Дойдя до этой мысли, Риверола вдруг покрылся холодным и липким потом, но в тот же миг он услышал шаги и хриплое дыхание за дверью своей квартиры. Он посмотрел в замочную скважину, и ему почудилось, будто с другой стороны деревянной двери, очень близко, но все-таки с некоторого расстояния, на него уставился ледяной зрачок. Он сказал себе: нельзя так позорно трусить, и, решительно отодвинув засов, быстро распахнул дверь. За дверью никого не было. – За дверью никого не было, – рассказывал мне Риверола в вагоне-ресторане. – Знаете, что значит никого? Так вот. Там никого не было.
У меня уже не осталось ни малейших сомнений: Риверола был вдребезги пьян. Но судя по всему, приближался миг, когда он сообщит мне нечто важное, – под действием вина он, казалось, делался все более откровенным; и я решил повременить еще немного и не торопиться с возвращением в купе.
– На следующий день, – сказал Риверола, – я выбрал другое кафе, подальше от «Бонапарте», и расположился на террасе. Кафе называлось «У Антонина». Я заказал обычный свой чай. В те времена я почти не пил вина. Я заказал обычный свой чай и какое-то время сидел спокойно, пока вдруг не заметил, что в баре напротив стоит, облокотившись на стойку, созерцатель бесконечности. Думаю, вы мне поверите, если я скажу, что мне почудилось, будто он одет так же, как я. Я едва ли не бегом покинул кафе… А почему бы и вам не выпить со мной? Ну совсем немного… Сразу почувствуете себя лучше.
– Спасибо, мне и так неплохо.
– Я убежал, – продолжил Риверола, – и в тот день больше его не видел. Но назавтра, сидя в кафе «Паскаль», – помню еще, что шел сильный дождь, – я пережил такое, чего никогда не забудешь. Я наконец-то обрел состояние некоего блаженства, уверившись, что избавился от своего преследователя.

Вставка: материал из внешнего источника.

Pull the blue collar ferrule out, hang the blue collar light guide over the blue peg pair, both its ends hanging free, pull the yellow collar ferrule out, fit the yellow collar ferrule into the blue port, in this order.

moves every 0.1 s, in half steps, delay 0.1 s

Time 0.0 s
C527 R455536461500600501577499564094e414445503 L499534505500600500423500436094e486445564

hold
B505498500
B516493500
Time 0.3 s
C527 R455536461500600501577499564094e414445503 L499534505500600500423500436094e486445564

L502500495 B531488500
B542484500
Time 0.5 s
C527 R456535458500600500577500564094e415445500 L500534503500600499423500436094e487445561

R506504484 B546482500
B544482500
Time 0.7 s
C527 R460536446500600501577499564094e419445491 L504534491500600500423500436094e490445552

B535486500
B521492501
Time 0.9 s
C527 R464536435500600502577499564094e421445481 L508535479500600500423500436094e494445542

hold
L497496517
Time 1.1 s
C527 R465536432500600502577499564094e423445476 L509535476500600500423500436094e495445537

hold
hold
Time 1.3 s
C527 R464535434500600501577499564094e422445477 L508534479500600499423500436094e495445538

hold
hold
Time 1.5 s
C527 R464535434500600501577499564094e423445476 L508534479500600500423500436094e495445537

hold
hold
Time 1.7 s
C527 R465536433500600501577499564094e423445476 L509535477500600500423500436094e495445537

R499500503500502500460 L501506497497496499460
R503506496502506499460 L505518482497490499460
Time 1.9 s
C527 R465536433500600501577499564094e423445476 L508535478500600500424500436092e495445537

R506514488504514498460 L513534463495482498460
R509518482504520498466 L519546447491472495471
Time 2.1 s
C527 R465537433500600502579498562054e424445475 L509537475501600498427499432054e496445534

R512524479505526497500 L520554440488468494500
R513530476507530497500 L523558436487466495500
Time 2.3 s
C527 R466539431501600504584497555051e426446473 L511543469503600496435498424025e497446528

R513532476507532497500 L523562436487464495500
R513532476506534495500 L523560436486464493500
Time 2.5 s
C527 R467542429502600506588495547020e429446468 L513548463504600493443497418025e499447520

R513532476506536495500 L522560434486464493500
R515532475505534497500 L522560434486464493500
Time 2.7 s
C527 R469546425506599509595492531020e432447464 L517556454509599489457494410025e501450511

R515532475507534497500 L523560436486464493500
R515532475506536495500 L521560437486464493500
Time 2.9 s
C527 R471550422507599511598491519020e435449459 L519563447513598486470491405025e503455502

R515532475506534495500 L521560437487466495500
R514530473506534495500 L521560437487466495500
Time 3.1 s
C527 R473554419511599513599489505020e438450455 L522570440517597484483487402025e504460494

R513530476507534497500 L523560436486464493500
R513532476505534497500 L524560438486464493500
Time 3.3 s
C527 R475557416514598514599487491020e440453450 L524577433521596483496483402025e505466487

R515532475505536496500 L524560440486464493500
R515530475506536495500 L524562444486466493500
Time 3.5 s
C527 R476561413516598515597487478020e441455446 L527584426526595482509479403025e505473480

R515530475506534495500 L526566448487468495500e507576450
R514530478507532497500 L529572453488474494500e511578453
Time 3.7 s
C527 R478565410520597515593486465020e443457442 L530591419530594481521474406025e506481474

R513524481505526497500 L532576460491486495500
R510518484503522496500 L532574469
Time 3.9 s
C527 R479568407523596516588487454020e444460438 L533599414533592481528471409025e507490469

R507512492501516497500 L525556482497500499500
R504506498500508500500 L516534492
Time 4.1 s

Но вдруг, рассеянно глянув на улицу, увидел мужчину, одетого в такой же, как у меня, плащ; мужчина, укрывшись под зонтом, стоял в портале ближней церкви. Этим мужчиной под зонтом, одетым, как я, разумеется, был Негре те. Я увидел, как он в мгновение ока исчез, удостоверившись, что я его узнал. Ладно, раз так, следует написать обо всем случившемся донесение и передать вьетнамцу, который оставался единственным для меня звеном связи с организацией. Наверное, это было самым разумным решением. Вам не кажется?